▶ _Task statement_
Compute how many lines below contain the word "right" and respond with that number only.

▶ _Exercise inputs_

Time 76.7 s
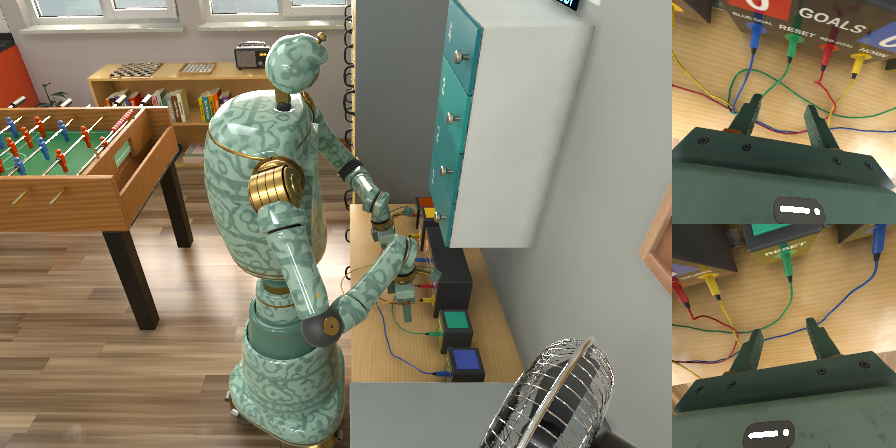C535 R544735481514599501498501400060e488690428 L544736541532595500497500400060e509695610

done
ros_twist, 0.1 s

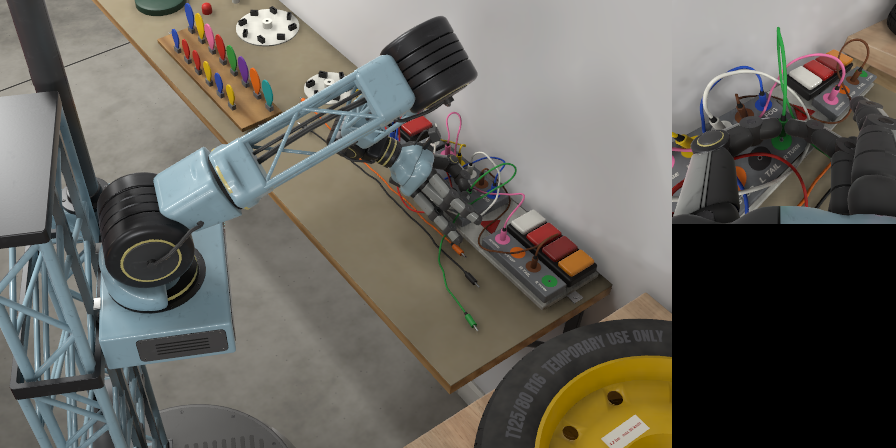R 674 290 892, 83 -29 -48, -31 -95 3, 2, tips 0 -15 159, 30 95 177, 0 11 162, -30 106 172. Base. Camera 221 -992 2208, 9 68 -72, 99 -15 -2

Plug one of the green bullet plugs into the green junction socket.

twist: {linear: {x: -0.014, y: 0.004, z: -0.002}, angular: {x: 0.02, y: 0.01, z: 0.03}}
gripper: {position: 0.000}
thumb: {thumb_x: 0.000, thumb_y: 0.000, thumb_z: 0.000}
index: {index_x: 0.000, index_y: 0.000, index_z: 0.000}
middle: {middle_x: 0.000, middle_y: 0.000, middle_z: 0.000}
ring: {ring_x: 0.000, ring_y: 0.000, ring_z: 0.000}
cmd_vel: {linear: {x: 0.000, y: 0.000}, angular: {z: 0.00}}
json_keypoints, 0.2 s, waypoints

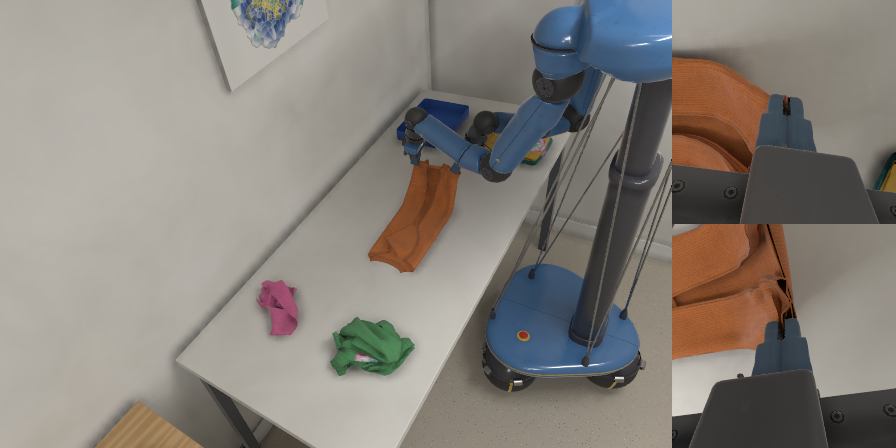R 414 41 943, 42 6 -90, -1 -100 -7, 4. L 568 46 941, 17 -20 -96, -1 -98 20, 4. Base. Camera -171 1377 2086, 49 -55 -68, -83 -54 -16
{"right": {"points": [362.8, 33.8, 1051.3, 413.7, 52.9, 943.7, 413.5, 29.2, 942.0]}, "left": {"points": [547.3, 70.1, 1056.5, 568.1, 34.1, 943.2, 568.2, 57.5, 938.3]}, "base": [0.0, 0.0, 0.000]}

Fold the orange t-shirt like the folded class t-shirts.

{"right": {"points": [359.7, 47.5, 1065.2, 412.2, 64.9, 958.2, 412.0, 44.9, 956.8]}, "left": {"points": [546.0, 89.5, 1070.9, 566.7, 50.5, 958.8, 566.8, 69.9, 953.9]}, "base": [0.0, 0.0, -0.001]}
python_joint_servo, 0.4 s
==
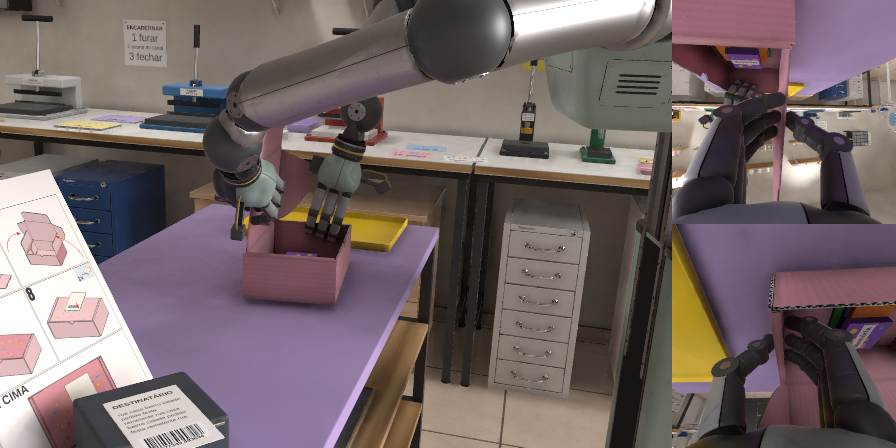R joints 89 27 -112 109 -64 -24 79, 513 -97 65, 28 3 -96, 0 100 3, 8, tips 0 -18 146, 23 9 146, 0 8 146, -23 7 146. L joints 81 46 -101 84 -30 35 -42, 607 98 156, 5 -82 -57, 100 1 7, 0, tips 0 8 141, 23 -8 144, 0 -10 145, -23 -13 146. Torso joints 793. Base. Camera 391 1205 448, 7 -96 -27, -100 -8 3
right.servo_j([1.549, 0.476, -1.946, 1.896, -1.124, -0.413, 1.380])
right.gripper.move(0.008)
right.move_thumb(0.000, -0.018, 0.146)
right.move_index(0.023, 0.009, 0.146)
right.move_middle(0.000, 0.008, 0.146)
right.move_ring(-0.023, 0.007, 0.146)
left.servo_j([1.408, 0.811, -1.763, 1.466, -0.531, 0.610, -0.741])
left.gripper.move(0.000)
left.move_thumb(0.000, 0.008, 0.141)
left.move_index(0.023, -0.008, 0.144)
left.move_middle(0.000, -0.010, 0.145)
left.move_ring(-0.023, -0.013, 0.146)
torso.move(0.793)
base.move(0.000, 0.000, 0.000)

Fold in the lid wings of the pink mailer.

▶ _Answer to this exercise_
8